You would need to set up green houses. How many? Are you going to haul all that equipment with you? How many seeds? Enough for the first harvest and hope the first harvest will turn out ok in terra icognito? Bring enough seeds for 2 or more harvests? bring rations to sustain yourself for 1 or more harvests?
It will be a logistic nightmare.
You will have to plan for the unknown.
Of course it's a logistic nightmare. YOU'VE JUST MOVED 1000 PEOPLE TO ANOTHER PLANET!!
Is energy really going to be a problem when you've mastered space flight? Set up a fusion reactor and you got all the energy you need. Or, if the atmosphere is thin to none, have the massive solar array in orbit beam the energy down in microwave form.
Or just use good ol nukular power.
It'd take several years to set up a colony, no doubt. The first few probes sent to the planet would then be followed by dummy ships that deposit rations and materials to the building site. Maybe you have robots set everything up before people arrive, and you've got a thriving hydroponic system running before the people ever step foot on the planet.

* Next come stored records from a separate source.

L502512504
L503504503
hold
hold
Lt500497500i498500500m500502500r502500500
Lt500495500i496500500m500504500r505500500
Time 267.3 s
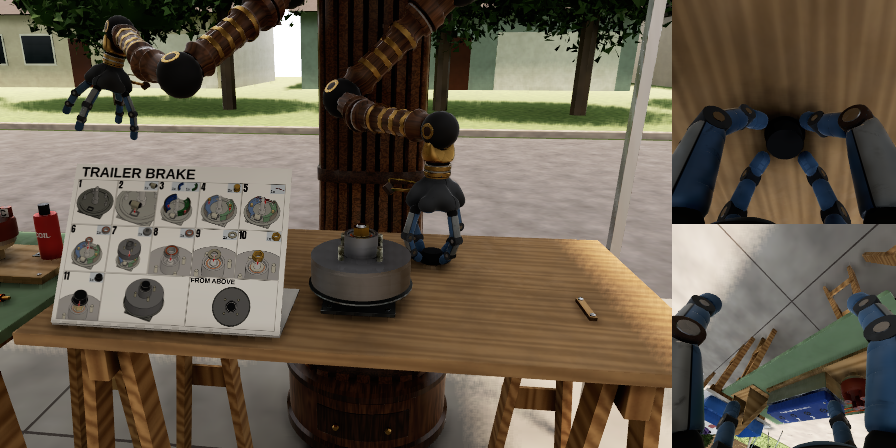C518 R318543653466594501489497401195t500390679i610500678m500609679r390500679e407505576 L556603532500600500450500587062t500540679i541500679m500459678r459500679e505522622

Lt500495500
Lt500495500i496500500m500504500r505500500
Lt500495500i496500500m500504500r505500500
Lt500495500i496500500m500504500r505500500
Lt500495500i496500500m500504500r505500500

Nutrients could be shipped in whatever form is densest. Probably as raw elements, then you'd have the colony's chemist mix em up once you got their. Turn nitrogen into ammonia, etc.
In an enclosed space, everything would have to be recycled. Setting up a functioning ecosystem would be hardest. All organic material would have to be put back into the plants, water and CO2 would have to filtered out somehow. Ideally, plants would do all this. The air, water and waste filtration systems could just be huge algal mats. The algae could then be harvested and either turned into food, or decomposed and used as fertilizer.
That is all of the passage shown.